As to the confronting, that was done by Martin who circled back and sucker punched Zimmerman. For his troubles, Zimmerman got his nose broken and his head bashed in. Finally, he shot and killed a seventeen-year-old, a traumatic event even for the shooter, even if in the right.

In the days that followed, the nation’s media and large, angry masses of people, most of them black, were demanding his arrest or worse. He was experiencing an existential horror Clarence Thomas might understand, but few other Americans have ever suffered.

What made it more unnerving for Zimmerman was the sense of betrayal. The very people he had worked with on the Sherman Ware case turned against him. The president he voted for all but denounced him. His arrest satisfied no one. The arrest of Shellie on perjury charges only stoked the crowd’s thirst for vengeance.

The trial promised no closure. When I met with George’s father Bob in Sanford, Florida, during the trial, he picked a place the media would not likely stake out—Hooters. He came incognito.

Although the shooting took place just a week after he suffered a heart attack, he, his wife, and his mother-in-law, an Alzheimer’s sufferer, had been forced into hiding.
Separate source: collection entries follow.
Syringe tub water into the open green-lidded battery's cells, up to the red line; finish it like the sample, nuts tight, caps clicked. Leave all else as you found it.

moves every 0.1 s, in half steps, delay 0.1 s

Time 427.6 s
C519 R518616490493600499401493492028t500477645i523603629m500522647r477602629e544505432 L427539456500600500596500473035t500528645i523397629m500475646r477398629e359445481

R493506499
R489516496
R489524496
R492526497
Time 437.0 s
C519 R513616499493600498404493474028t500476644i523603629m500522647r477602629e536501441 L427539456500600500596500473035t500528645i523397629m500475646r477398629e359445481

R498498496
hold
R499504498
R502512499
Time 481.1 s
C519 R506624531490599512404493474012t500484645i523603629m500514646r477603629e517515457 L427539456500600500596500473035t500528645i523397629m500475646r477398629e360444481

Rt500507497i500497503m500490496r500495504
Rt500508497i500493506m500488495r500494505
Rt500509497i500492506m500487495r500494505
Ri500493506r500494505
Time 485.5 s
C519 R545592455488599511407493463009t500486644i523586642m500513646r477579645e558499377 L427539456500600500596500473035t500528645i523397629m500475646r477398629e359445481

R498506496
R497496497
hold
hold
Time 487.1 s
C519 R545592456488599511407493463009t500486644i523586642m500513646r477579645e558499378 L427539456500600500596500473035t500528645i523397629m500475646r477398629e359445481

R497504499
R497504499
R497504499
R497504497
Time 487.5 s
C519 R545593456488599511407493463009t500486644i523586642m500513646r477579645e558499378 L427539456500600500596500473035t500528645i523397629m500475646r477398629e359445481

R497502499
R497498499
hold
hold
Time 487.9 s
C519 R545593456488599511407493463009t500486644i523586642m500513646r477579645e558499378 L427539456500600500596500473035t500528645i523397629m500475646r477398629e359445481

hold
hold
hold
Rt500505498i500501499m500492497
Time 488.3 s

I asked Bob how George managed to sleep at night. He answered, “I am not sure he does.” Bob was deeply worried about his son and doubted that even a not-guilty verdict would bring him peace.

George’s brother Robert expressed similar concern. “I still see sadness in his eyes,” he said after the verdict came down. “He was definitely not the same person I had seen a few days before the incident.”

In his battle with the Democratic-media complex, Zimmerman had few of the resources available to Thomas, including high-powered allies and the support of a stable, mature wife.

In this regard, he more closely resembles those lonely, traumatized veterans of the Vietnam War who returned from the field of battle to a public hostile to their cause, indifferent to their struggles, and eager to move on.

Zimmerman did not choose to represent us in the culture wars. The media thrust that role upon him. He does not deserve our scorn. He deserves our prayers. If we abandon him, the unthinking left and their media allies win.